When I said the economy of the greater Arab world in 1918 was essentially zero, what I mean was they had enough economy for local use, with some exports in the case of Egyptian cotton and a few other things. OTL after WWI, to the extent there was industrialization of infrastructure improvements these came from the foreign overlords - railroads, water systems, electricity etc. Yes, I know some of this had begun in Egypt before WWI but the UK had been running things there for a while. Assuming you have some large Arab entity emerging after WWI, where is the capital for these sorts of modernization going to come from? The French and the British are unlikely to loan money for this except at very high rates given the risk, OTL some of this was done for strategic rather than pure economic reasons - there are many other examples, port improvements is another.
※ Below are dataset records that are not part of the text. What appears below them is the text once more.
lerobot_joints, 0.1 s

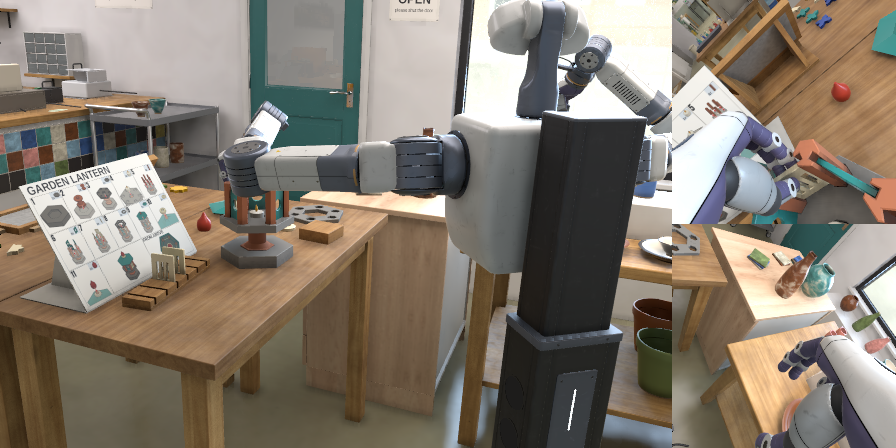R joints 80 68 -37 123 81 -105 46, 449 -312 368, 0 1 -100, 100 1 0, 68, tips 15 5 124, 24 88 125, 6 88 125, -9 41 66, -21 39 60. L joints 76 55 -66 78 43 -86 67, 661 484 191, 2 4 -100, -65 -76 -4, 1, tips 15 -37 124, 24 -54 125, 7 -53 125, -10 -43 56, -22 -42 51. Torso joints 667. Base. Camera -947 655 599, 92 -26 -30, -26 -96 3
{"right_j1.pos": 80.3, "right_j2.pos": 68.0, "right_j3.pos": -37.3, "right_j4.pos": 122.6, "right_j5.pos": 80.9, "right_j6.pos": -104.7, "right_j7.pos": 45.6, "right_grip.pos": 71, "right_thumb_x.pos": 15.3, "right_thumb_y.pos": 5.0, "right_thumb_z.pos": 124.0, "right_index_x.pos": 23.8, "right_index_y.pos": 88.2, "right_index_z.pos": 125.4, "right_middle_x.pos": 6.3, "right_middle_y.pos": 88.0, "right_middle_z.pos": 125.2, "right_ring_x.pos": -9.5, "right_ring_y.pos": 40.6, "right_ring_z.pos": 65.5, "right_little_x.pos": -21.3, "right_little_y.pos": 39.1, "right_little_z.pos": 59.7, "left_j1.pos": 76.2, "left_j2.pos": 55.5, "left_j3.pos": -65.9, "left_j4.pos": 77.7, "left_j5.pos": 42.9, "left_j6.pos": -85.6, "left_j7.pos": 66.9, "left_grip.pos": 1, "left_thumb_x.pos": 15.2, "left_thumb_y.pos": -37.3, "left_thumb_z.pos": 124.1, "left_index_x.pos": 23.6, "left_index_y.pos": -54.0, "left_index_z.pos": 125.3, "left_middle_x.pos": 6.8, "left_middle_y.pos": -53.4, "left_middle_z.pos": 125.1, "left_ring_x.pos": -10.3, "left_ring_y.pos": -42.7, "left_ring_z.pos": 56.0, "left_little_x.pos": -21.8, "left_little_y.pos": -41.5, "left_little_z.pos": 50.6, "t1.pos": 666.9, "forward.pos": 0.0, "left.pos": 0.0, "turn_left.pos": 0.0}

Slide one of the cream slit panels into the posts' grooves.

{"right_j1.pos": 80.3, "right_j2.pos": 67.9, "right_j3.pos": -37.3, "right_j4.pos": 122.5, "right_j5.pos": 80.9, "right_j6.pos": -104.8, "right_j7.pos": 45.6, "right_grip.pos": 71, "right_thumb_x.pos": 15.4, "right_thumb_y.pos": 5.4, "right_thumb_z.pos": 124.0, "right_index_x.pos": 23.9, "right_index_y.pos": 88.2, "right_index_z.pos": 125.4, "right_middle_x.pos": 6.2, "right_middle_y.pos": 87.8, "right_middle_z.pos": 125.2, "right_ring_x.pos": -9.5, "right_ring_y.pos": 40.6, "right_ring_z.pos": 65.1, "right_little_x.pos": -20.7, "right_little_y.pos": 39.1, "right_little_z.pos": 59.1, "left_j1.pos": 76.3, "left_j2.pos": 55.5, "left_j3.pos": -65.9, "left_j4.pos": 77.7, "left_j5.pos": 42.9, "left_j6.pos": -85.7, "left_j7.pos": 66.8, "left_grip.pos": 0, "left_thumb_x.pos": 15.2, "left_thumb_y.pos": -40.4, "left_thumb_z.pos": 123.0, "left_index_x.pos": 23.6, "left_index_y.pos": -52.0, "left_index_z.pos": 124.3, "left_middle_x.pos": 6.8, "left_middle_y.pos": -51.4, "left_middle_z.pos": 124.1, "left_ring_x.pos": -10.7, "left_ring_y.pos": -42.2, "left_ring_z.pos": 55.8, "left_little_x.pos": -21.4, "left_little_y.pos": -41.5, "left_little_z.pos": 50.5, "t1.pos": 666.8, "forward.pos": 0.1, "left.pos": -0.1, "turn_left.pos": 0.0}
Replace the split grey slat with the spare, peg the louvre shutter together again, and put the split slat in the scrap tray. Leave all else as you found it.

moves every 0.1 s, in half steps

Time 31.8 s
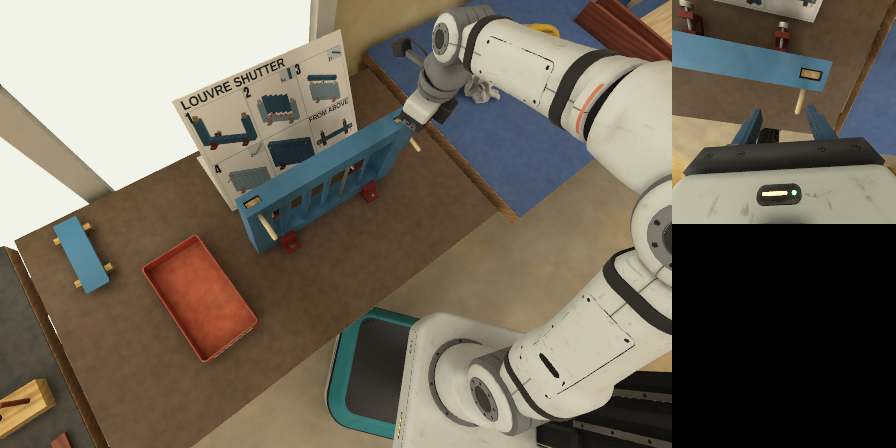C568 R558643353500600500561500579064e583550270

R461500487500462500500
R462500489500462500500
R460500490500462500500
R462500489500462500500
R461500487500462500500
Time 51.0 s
OTL some of the frankly commercial investment made by outsiders in the Arab world, such as oil exploration and development, was made when large chunks were under European control and thus these investments were seen as safer with a more stable political environment.
The above is an economic reality, that no amount of raw material export available between 1918 and WWII can overcome - cotton, wheat (for export outside the Arab world), potash, will only bring in so much hard currency. FWIW the entire Arab world OTL has, once you subtract oil and gas, a GDP equal to Finland (more or less). Sustaining some sort of pan-Arab state spanning a good chink of geography, multiple branches of Islam, multiple ethnicities, and some significant religious minorities with limited infrastructure and capital available for modernization is, IMHO, calling for Skippy & Co.
When things go wrong, who will they blame?? The Europeans, long gone, Israel (not there)? Introspection for societal difficulties is not a feature of most of the Arab world OTL.